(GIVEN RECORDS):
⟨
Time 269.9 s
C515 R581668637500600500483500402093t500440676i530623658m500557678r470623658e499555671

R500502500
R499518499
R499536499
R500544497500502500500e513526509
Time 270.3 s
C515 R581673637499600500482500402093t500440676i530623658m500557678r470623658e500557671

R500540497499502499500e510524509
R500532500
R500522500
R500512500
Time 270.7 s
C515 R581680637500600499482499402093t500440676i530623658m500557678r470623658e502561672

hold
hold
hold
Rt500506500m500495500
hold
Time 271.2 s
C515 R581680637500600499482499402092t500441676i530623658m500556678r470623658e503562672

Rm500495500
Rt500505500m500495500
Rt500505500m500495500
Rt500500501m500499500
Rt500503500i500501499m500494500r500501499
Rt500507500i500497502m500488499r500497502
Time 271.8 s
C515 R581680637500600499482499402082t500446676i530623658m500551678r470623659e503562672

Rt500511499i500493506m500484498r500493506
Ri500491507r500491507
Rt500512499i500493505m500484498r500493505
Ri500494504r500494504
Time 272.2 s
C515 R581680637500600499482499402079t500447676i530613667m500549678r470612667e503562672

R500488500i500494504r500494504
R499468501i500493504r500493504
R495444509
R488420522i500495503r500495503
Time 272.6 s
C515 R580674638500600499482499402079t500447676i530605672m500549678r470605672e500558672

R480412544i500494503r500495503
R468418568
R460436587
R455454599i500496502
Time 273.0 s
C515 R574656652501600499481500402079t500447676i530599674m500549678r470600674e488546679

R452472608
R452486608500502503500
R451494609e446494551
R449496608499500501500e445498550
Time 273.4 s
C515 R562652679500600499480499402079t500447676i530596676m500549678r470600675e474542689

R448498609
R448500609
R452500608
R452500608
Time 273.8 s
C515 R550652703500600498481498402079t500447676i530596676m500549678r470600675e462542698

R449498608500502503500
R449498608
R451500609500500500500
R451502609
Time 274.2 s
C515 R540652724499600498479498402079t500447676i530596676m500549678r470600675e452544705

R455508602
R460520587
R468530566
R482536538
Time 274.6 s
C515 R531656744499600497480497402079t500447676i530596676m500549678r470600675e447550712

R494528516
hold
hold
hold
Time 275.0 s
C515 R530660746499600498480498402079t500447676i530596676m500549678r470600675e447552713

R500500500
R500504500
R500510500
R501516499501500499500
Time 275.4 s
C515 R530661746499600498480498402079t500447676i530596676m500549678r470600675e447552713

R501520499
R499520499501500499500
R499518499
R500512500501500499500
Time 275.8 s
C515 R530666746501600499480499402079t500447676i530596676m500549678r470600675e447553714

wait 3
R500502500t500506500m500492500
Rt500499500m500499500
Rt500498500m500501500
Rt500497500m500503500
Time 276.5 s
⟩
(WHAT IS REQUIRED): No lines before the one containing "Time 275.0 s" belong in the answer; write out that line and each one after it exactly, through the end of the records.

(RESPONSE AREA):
Time 275.0 s
C515 R530660746499600498480498402079t500447676i530596676m500549678r470600675e447552713

R500500500
R500504500
R500510500
R501516499501500499500
Time 275.4 s
C515 R530661746499600498480498402079t500447676i530596676m500549678r470600675e447552713

R501520499
R499520499501500499500
R499518499
R500512500501500499500
Time 275.8 s
C515 R530666746501600499480499402079t500447676i530596676m500549678r470600675e447553714

wait 3
R500502500t500506500m500492500
Rt500499500m500499500
Rt500498500m500501500
Rt500497500m500503500
Time 276.5 s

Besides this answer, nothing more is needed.